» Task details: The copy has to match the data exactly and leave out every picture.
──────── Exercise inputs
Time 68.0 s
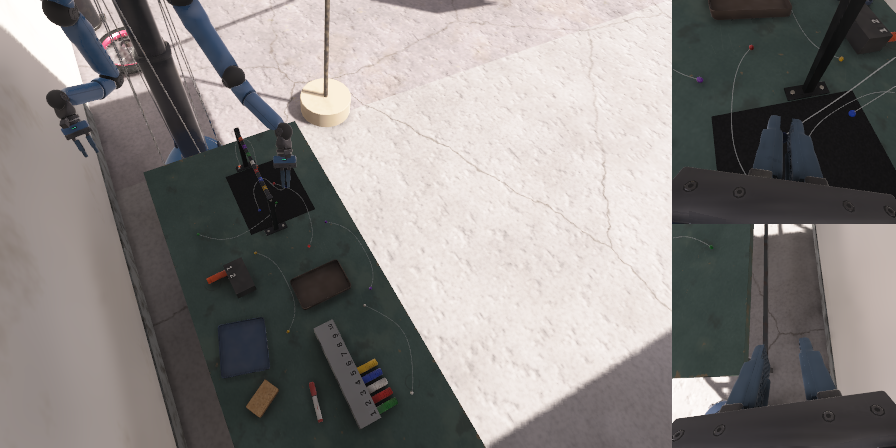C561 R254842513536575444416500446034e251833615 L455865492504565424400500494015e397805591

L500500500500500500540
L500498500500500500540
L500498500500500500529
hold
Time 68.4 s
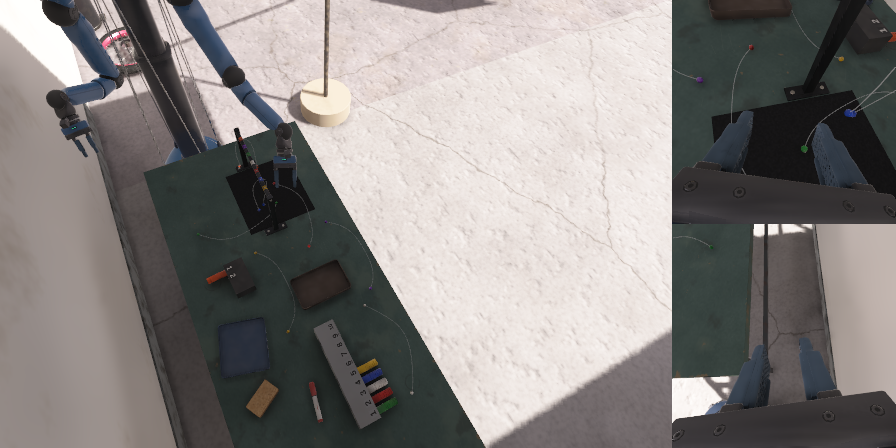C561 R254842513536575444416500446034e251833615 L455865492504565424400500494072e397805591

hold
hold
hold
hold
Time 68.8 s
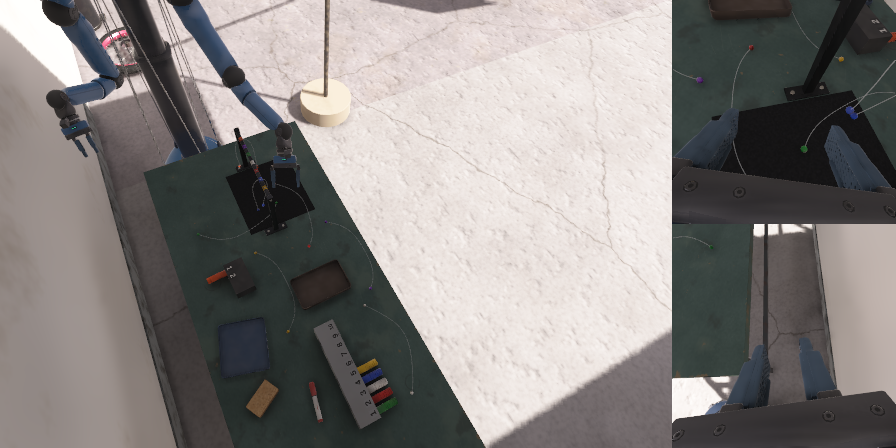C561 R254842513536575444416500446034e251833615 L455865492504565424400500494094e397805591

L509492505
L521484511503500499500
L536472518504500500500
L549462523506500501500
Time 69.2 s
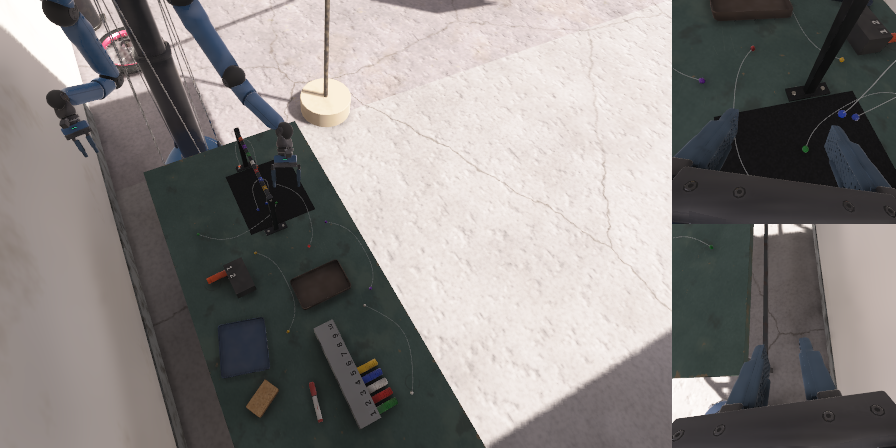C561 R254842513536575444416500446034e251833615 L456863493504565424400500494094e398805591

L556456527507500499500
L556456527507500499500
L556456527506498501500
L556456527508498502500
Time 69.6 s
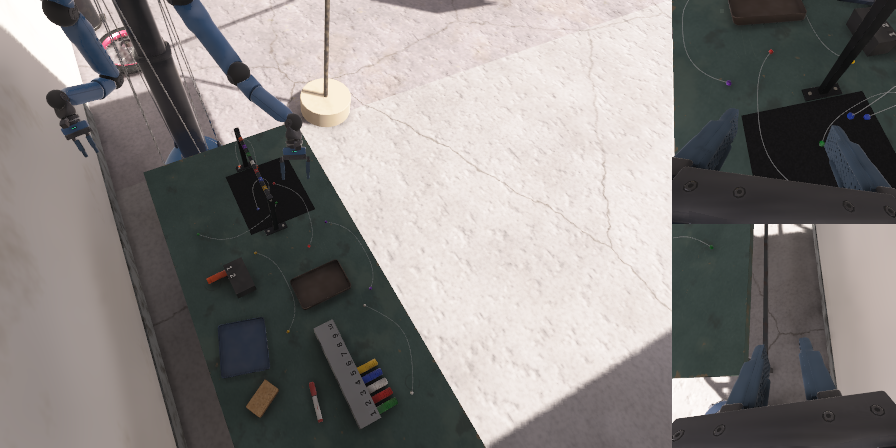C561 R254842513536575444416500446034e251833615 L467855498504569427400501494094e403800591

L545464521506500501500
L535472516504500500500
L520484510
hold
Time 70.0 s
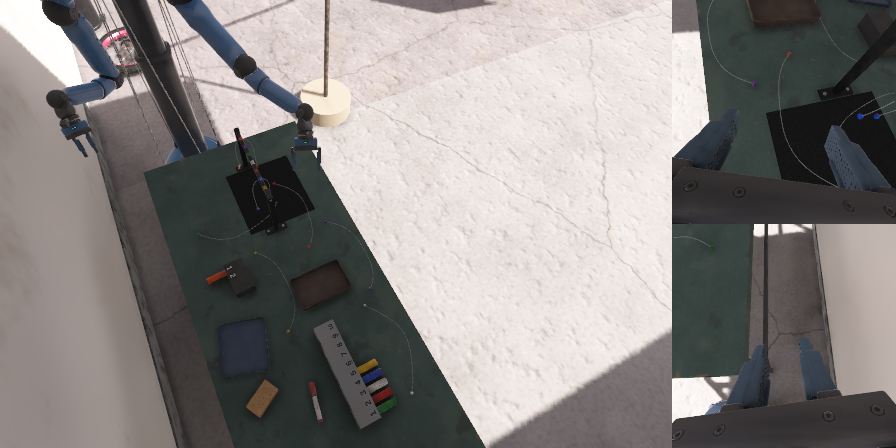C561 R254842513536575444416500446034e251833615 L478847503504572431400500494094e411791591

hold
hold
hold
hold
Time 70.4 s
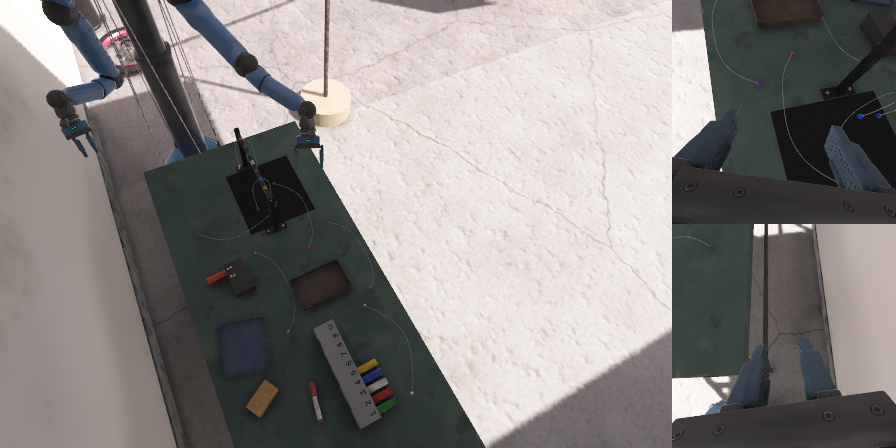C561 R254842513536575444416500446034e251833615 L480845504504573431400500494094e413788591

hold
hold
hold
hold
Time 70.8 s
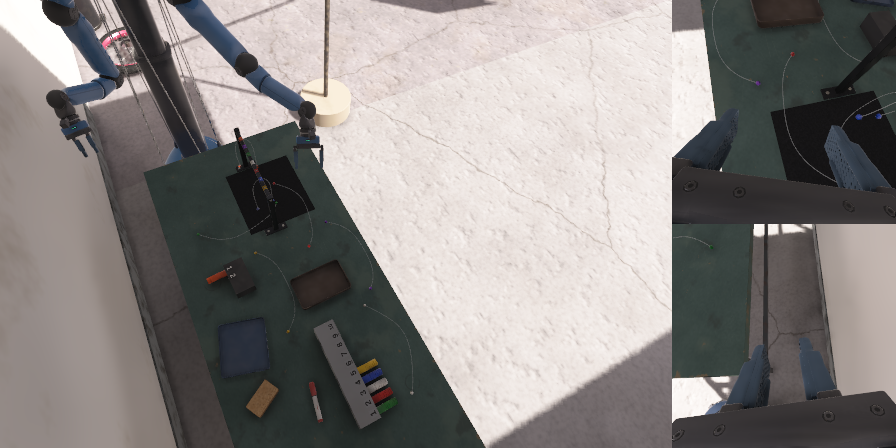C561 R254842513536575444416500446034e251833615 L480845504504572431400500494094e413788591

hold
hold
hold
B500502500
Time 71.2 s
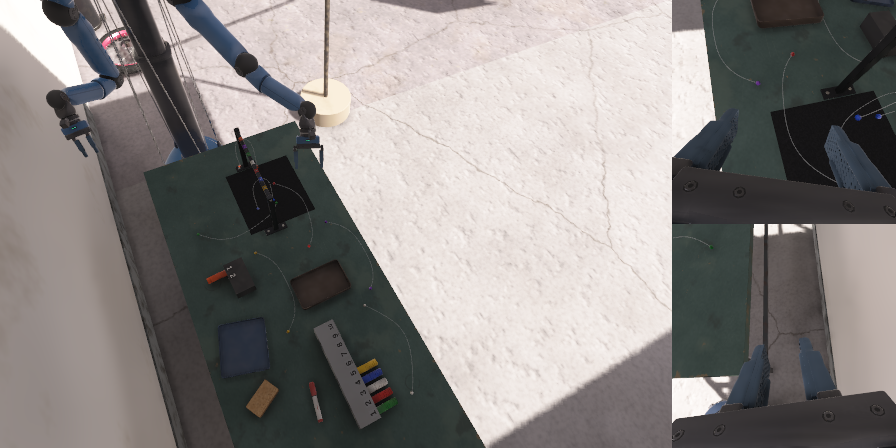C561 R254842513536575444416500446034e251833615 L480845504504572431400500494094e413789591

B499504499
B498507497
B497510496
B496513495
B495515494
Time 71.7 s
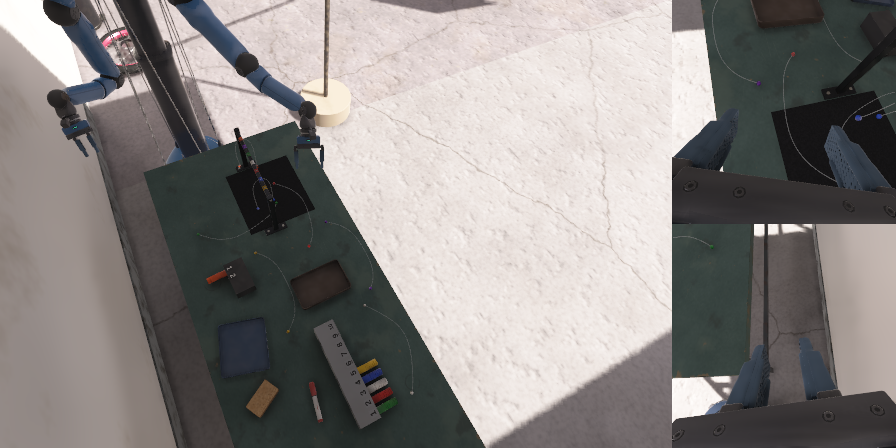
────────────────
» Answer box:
Time 68.0 s
C561 R254842513536575444416500446034e251833615 L455865492504565424400500494015e397805591

L500500500500500500540
L500498500500500500540
L500498500500500500529
hold
Time 68.4 s
C561 R254842513536575444416500446034e251833615 L455865492504565424400500494072e397805591

hold
hold
hold
hold
Time 68.8 s
C561 R254842513536575444416500446034e251833615 L455865492504565424400500494094e397805591

L509492505
L521484511503500499500
L536472518504500500500
L549462523506500501500
Time 69.2 s
C561 R254842513536575444416500446034e251833615 L456863493504565424400500494094e398805591

L556456527507500499500
L556456527507500499500
L556456527506498501500
L556456527508498502500
Time 69.6 s
C561 R254842513536575444416500446034e251833615 L467855498504569427400501494094e403800591

L545464521506500501500
L535472516504500500500
L520484510
hold
Time 70.0 s
C561 R254842513536575444416500446034e251833615 L478847503504572431400500494094e411791591

hold
hold
hold
hold
Time 70.4 s
C561 R254842513536575444416500446034e251833615 L480845504504573431400500494094e413788591

hold
hold
hold
hold
Time 70.8 s
C561 R254842513536575444416500446034e251833615 L480845504504572431400500494094e413788591

hold
hold
hold
B500502500
Time 71.2 s
C561 R254842513536575444416500446034e251833615 L480845504504572431400500494094e413789591

B499504499
B498507497
B497510496
B496513495
B495515494
Time 71.7 s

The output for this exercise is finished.